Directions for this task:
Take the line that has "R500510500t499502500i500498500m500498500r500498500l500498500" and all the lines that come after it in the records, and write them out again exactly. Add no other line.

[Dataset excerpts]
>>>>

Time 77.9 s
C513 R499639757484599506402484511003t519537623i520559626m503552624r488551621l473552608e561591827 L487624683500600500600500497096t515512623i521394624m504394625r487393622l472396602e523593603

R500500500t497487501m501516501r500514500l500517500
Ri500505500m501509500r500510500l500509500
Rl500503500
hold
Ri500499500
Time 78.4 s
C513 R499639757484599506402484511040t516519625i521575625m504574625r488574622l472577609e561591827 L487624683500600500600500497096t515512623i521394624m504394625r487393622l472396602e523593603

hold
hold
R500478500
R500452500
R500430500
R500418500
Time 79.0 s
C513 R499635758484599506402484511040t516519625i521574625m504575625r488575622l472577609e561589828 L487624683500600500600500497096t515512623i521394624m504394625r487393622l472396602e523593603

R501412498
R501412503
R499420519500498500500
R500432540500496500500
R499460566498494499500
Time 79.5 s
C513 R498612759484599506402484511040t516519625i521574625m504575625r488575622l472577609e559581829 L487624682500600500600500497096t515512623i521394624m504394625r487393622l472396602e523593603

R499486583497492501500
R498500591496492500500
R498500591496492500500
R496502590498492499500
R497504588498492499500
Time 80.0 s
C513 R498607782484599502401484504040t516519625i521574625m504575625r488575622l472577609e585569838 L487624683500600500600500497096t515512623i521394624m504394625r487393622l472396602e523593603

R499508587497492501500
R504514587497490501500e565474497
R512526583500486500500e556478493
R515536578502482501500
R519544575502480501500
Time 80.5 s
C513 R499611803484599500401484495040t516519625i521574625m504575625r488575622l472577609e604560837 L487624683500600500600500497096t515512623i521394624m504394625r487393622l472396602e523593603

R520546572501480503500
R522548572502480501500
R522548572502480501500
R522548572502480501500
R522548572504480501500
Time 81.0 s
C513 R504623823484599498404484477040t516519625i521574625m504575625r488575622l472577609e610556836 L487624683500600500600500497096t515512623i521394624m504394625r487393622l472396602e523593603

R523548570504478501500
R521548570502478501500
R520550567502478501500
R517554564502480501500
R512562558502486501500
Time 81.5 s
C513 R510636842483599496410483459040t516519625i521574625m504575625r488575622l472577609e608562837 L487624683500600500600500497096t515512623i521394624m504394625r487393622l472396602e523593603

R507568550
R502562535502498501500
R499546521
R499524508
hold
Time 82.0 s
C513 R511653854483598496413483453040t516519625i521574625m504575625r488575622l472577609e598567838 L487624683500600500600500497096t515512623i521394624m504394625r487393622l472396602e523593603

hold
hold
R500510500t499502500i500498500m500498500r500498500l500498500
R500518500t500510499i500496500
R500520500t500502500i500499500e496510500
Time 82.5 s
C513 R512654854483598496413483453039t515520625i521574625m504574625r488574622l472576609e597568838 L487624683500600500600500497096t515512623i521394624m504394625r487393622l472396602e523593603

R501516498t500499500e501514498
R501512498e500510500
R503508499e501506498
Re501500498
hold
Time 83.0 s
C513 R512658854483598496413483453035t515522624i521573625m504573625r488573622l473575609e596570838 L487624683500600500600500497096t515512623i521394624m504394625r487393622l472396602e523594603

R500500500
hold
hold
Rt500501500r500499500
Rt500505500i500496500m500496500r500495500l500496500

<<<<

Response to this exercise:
R500510500t499502500i500498500m500498500r500498500l500498500
R500518500t500510499i500496500
R500520500t500502500i500499500e496510500
Time 82.5 s
C513 R512654854483598496413483453039t515520625i521574625m504574625r488574622l472576609e597568838 L487624683500600500600500497096t515512623i521394624m504394625r487393622l472396602e523593603

R501516498t500499500e501514498
R501512498e500510500
R503508499e501506498
Re501500498
hold
Time 83.0 s
C513 R512658854483598496413483453035t515522624i521573625m504573625r488573622l473575609e596570838 L487624683500600500600500497096t515512623i521394624m504394625r487393622l472396602e523594603

R500500500
hold
hold
Rt500501500r500499500
Rt500505500i500496500m500496500r500495500l500496500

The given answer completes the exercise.